And millions across the world -- it is aired on PBS in the US -- are waiting for the season finale this Sunday, Reichenbach Falls, in which Holmes will fall with his archenemy Jim Moriarty. To see what twists writers Steven Moffat and Mark Gattis come up with this time.
Compare all that buzzing excitement to the screen fate of Satyajit Ray's inspired, Indianised take on Sherlock Holmes, Pradosh Chandra Mitter aka Feluda, and you feel like banging your head against a wall.
Ray, India's only Oscar-winning director (for Lifetime Achievement), made a living writing spectacularly successful children's books and stories in Bengali. 'The world knows me as a filmmaker, but it is my writing that brings home the bread,' he once said.
He wrote a series of books about the adventures of Feluda. And he made two of those books into successful films: Sonar Kella (!974) and Joy Baba Felunath (1979).

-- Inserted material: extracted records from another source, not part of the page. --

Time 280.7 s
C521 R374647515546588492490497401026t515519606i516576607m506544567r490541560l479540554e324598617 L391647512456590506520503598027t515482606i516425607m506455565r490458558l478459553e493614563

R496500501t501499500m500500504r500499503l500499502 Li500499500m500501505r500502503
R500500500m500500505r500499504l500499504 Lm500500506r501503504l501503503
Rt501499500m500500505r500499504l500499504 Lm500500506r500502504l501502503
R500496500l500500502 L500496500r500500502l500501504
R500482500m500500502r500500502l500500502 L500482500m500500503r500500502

Like the books, the films are timeless wonders, featuring Ray's warhorse Soumitra Chatterjee as Feluda and and Santosh Dutta -- a hotshot lawyer in real life -- as cheap-thriller writer Lalmohan Ganguly aka Jatayu, the buffoonish counterfoil to Feluda's brilliance.
Almost every Bengali knows the dialogues of both films by heart.
Since Satyajit Ray's death, his son Sandip Ray has made more Feluda films than his father did. Films that compete with each other in mediocrity, and are sometimes so bad (like 2010's Gorosthane Sabhdhan) that even Feluda fanatics can't sit through them.
The newest Feluda film in theatres for two weeks now, Royal Bengal Rahasya, is one of Sandip Ray's better films. But it is still at best mediocre, with a pot-bellied Feluda and amateurish visual effects and sound design.
A pity again, because Satyajit Ray's films are audio-visual feasts. The musical theme he wrote (he was an avid organ player and fan of Johann Sebastian Bach) for the series that was so catchy that even now a Bollywood director is 'inspired' by it when he makes a theme for a film like Paa.
The plot for Royal Bengal Rahasya, if you have read the book, is full of promise. A rich retired hunter-turned-writer with a house in the foothills of the Himalayas invites Feluda to solve a riddle his grandfather left. But once Feluda reaches there with Jatayu and Topshey (Feluda's Watson, his younger cousin), a tiger kills the host's secretary. Is there more lurking in the jungle than a man-eater? Feluda starts sniffing a whole different puzzle.
The movie is a thoroughly unimaginative rendering of the story in toto, without an iota of the finesse, sharpness, wit or humour that sparkled through almost every line and every frame Satyajit Ray created.
This is a fossilised Feluda. Stuck in a time warp. It looks like a play in an age where even the worst Bollywood films have acquired a certain gloss. And its actors don't have enough charisma to carry off a theatre treatment.
Yet, it is one of Sandip Ray's better films. So you can imagine how low the bar has been set.
Some say it's a burden of legacy, but to me it seems like we have become so used to mediocrity that we are inventing excuses for it. Even Holmes had an onscreen legacy in Jeremy Brett.
Sorry to say, Sandip Ray has consistently got it wrong -- since the day he tried to make a Hindi TV serial on Feluda with a middle-aged Shashi Kapoor. No wonder the serial fizzled out. A young Shashi Kapoor could have made a great Feluda, of course.
Like thousands -- if not millions -- of Bengali children, I used to stand in line outside the Ananda Publishers' stall at the Calcutta Book Fair every year, holding my mother or my father's hand, to buy the newest Feluda book. Yesterday, when I took my parents to watch Royal Bengal Rahasya, I held my mother's hand to help her down the stairs. That was the only part I felt good in the evening out.
Maybe I should be grateful that the Professor Shonku series of science fiction that Satyajit Ray wrote and the master's Roald Dahl-esque short stories have been spared. So far.
Maybe someday, a bright young director/screenwriter will re-imagine Feluda. Or make a fantastic period film that brings out the appeal of the books. Or make a Professor Shonku film with world-class special effects.
But for now, I feel like banging my head against a wall.